Lamer Christian, Harboun Marc, Knani Lyes, Moreau David, Tric Laurent, LeGuillou Jean-Luc, Gasquet Isabelle, Moreau Thierry
Département de Réanimation Polyvalente, Institut Mutualiste Montsouris, 42 Boulevard Jourdan, 75674 Paris, France.
Intensive Care Med. 2004 Aug;30(8):1594-601. doi: 10.1007/s00134-004-2260-2. Epub 2004 Apr 15.
To evaluate outcomes of patients admitted to the ICU for complications after elective surgery and to assess perceived quality of life (pQOL) in survivors.
Two-year prospective case-control study.
Twelve-bed ICU in a university-affiliated hospital.
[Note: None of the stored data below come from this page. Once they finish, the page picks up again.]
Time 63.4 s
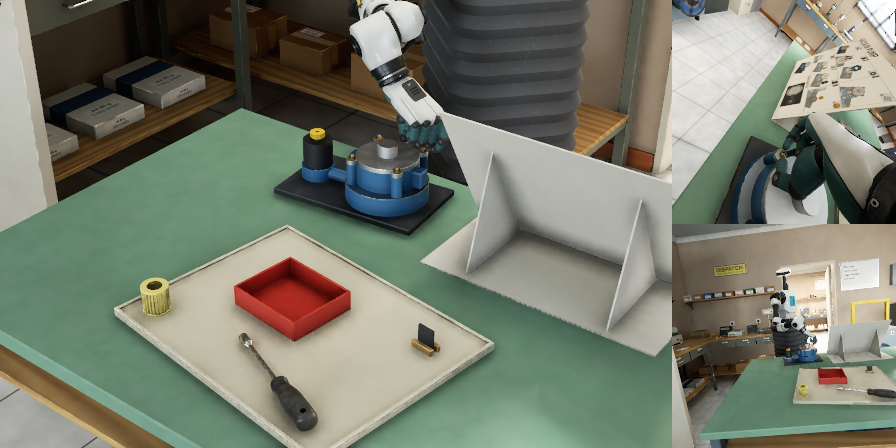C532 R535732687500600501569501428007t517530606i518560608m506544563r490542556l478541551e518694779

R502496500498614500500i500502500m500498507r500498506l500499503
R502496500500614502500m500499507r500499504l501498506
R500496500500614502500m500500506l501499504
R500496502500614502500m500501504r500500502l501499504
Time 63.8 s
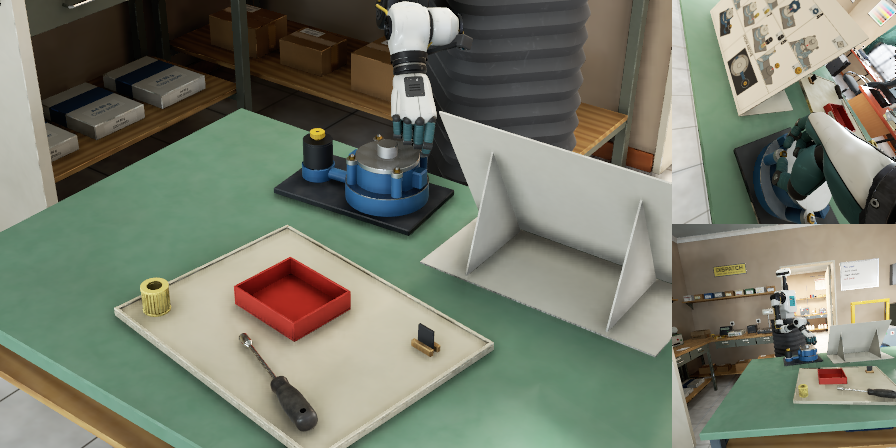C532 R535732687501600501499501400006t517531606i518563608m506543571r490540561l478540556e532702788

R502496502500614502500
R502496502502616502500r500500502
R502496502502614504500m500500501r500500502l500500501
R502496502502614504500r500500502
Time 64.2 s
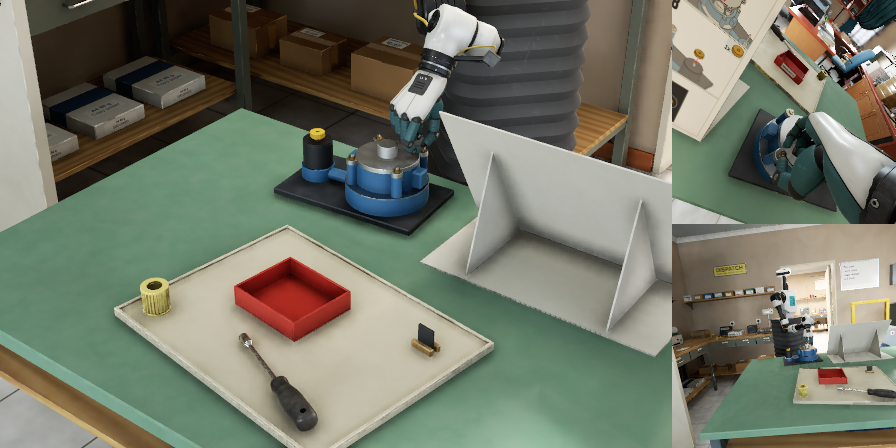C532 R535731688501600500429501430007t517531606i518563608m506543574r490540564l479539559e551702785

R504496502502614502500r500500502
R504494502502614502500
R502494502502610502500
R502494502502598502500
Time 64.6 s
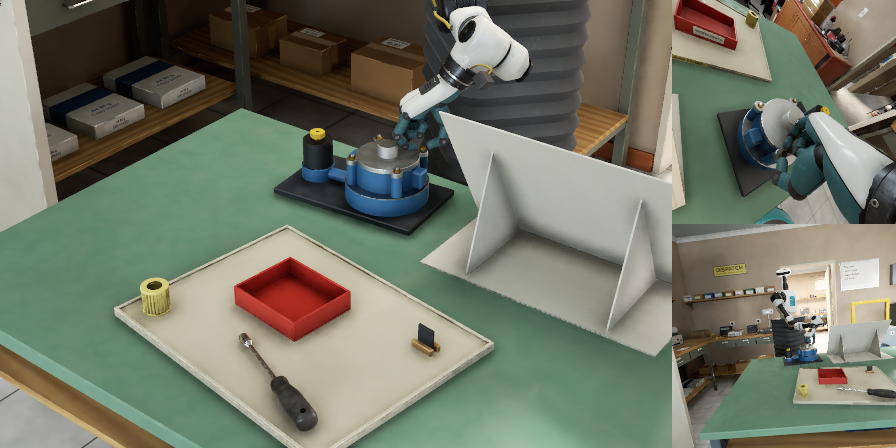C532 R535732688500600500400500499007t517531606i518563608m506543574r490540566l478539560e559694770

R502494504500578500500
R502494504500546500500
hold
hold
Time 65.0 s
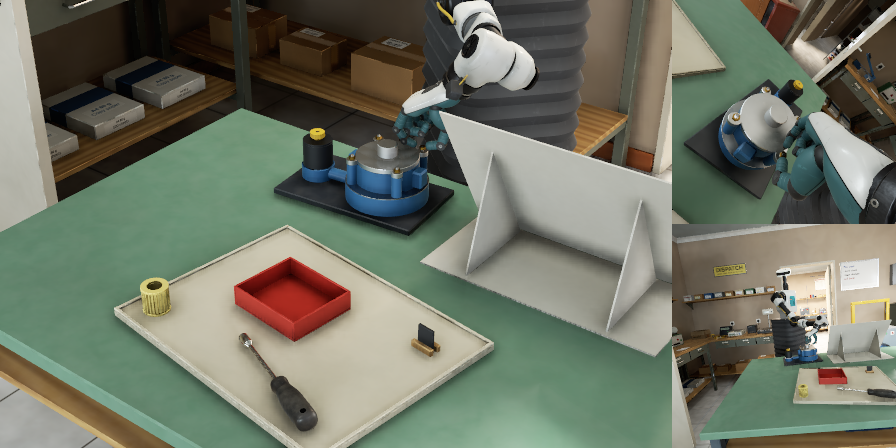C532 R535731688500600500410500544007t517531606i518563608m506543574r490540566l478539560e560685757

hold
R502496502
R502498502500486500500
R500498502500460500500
Patients admitted to the ICU for a complication following elective surgery were included. Six months after discharge, pQOL was assessed using the Nottingham Health Profile (NHP). Results were compared to those of matched controls without complications.
None.
Of the 182 patients, 124 were alive after 6 months, among whom 116 had 6-month data and 104 of these had matched controls. Overall pQOL as assessed by the global NHP score was similar in both groups (median, 0.82 and 0.87 in cases and controls; P=0.24). NHP subscores showed significantly worse pain ( P=0.03) and physical impairment ( P=0.02) in the ICU patients. In the multivariate analysis, pQOL was better in patients with cancer as the reason for surgery ( P=0.05). Severity of illness at inclusion had no influence on subsequent pQOL, but cardiovascular dysfunction was associated with decreased energy ( P=0.04).
Although overall pQOL was satisfactory after 6 months, patients admitted to the ICU for postoperative complications had worse pain and physical impairment than controls. Whether these outcomes could be improved by early physiotherapy and aggressive pain management deserves investigation.